By now, the laughter has infected me and I’m exhibiting an impressive combination of laughing uproariously until we swing out, then seamlessly slipping into a long, drawn out scream as we head off in the opposite direction to the boat. We’re now at the point where I’ve been laughing, screaming and bumping over waves for such a long time, that I’m desperate for a wee. Each time I scream it makes me laugh and each time I laugh it’s making me need to wee – we’re hurtling over waves, getting splashed left right and centre. I’m laughing so much that I can no longer see and I can’t say for sure whether the water on the inflatable sofa is sea spray or wee. I have no control over myself. None. After 10 whole minutes of screaming, laughing and (maybe) weeing, we are back on dry land. My tummy hurts from laughing so much and I can barely walk in a straight line. I am drunk on laughter.
The rest of the day seems to continue in a similar fashion. We’re chilling in our plunge pool with some music on and I’ve treated myself to a Piton beer (super lady-like). I’m looking at the wall next to the plunge pool and I’m pretty sure that it’s possible to climb on to the wall, run along it and scoot up the incline, onto the railings and over on to our balcony (I’ve had a few drinks at this point). I decide that we simply must try, so I set about scrambling on to the wall from the pool. I can’t imagine what this looked like from behind, other than a giant sausage with arms and legs, trying to heave itself up an on to what was a surprisingly high wall, with absolutely no grace whatsoever. I eventually flop on to the wall, where I realise how high up the balcony is, how steep the incline is on this bit of wall and how smooth it is.
Try as I might, this is not happening – there is no way I’m managing to clamber up this bit of wall and leap over on to our balcony – the wall is soaking wet from the pool water, it’s too slippery and I can’t get any purchase… someone else seems to manage this with complete ease, however and I’m left, crouched on the wall.
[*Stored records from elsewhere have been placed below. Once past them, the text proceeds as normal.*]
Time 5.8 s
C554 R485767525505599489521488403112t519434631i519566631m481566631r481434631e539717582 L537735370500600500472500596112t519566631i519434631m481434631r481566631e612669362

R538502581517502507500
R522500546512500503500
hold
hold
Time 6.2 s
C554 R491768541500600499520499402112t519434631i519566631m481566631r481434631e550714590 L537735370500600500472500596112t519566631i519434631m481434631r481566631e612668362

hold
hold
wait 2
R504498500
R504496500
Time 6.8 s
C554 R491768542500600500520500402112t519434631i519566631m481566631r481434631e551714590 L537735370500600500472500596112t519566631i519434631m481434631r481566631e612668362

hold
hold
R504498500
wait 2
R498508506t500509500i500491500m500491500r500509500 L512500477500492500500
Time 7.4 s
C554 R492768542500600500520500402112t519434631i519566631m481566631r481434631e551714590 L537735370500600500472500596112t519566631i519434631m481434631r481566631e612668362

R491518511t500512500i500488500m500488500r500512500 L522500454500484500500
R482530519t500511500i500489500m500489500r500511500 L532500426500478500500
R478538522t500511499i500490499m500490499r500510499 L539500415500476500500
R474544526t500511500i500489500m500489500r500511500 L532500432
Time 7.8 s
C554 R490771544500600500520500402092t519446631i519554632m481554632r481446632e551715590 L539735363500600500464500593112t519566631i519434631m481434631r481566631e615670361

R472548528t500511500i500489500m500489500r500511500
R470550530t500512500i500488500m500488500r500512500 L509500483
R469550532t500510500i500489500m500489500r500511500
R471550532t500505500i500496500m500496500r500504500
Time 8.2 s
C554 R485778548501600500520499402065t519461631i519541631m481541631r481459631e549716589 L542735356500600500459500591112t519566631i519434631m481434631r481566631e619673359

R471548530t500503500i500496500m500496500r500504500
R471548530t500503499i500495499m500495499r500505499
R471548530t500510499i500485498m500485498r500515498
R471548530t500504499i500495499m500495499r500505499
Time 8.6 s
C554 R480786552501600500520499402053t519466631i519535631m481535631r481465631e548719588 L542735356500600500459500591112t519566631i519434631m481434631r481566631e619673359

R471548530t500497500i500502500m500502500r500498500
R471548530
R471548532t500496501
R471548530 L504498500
It’s at this point I realise that I can’t get down either. It’s too far to jump and I can’t climb down either, as my feet are nowhere near the floor if I hang over the edge. HELP! Because I’ve had a few drinks, I start to find this pretty amusing, and soon enough I’m laughing to myself, crouched on the wall alone, soaking wet from the pool. I’ve laughed so much now, that I need a wee again and I’m very much struggling to hold it in, in my current position – crouched on a high wall, in fits of laughter, whilst feeling nervous about never being able to get down and dying on top of this wall.
My companion offers to lift me down, which I abjectly refuse to go along with because A) I don’t want him to have any idea how heavy I am, B) I’m not actually sure if he’s going to be able to lift me down, and I really don’t want to hear him grunt as he takes me weight (because that would be terribly upsetting would most definitely ruin my day) and C) I’m a bit tipsy and I don’t want to fall on him and squash him. After refusing for what was probably around 30 minutes, I’m eventually persuaded that I won’t flatten him into a pancake and I awkwardly half fall/ half jump on to him, clinging to him like one of those little koalas you used to get attached to the pull-cords of lights back in the day. Always glamorous.